Aux vidéos de rencontres furtives dans des lieux publics prises par Suzy avec son téléphone, Camille oppose ses images d'étreintes érotiques sur fond de galaxies en mouvement. Suzy exprime sa lassitude et sa tristesse devant ses images qu'elle trouve laides alors qu'elle approuve sans réserve les images de Camille. Peut-être que si Brisseau avait eu les moyens de tourner de façon satisfaisante en 3D, aurions nous été convaincus par le jugement de Suzy. Les supposées sublimes images érotico-cosmogoniques sont, en l'état, plutôt kitsch.

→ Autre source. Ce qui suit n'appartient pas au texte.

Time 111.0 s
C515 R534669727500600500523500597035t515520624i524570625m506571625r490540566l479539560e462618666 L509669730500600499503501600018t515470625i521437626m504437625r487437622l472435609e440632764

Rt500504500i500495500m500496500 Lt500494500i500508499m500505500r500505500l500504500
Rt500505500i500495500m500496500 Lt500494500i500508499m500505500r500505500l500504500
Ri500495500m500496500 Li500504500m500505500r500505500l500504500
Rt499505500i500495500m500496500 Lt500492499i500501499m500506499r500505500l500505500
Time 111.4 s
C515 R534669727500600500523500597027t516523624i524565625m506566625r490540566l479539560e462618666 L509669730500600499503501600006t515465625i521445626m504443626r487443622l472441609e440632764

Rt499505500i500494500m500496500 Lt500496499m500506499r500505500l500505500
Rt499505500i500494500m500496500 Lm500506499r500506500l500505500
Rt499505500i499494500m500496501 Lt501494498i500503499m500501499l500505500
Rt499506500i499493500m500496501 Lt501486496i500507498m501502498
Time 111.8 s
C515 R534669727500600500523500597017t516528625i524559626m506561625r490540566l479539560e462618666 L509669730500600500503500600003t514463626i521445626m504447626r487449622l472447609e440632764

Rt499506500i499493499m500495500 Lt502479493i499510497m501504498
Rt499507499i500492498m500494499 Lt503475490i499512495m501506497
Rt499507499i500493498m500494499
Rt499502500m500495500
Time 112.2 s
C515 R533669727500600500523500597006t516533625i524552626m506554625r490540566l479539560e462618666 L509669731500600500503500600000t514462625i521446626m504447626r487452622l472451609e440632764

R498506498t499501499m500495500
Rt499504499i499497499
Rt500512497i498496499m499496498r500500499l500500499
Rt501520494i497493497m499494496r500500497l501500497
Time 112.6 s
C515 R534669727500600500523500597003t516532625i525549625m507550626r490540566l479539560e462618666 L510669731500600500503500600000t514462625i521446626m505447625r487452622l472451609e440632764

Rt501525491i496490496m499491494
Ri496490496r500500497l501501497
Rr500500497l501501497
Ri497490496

Coté pratiques sexuelles, même rabat du coté de la morale la plus conventionnelle. Suzy se dit lasse de ses rencontres avec de multiples amants de passage. Elle se montre classiquement jalouse lorsque Fabrice semble avoir trouvé une autre partenaire. Ainsi, c'est dans le couple réifié qu'elle lévitera au final du film.

Seule, peut-être, Clara est emportée par le diable dont elle a le rire sardonique quand, in fine, elle constate que toutes ses bonnes intentions, son dévouement ne sont pas payés de retour puisqu'elle se retrouve éloignée du véritable amour de Suzy et Fabrice, lévitant au-dessus d'elle.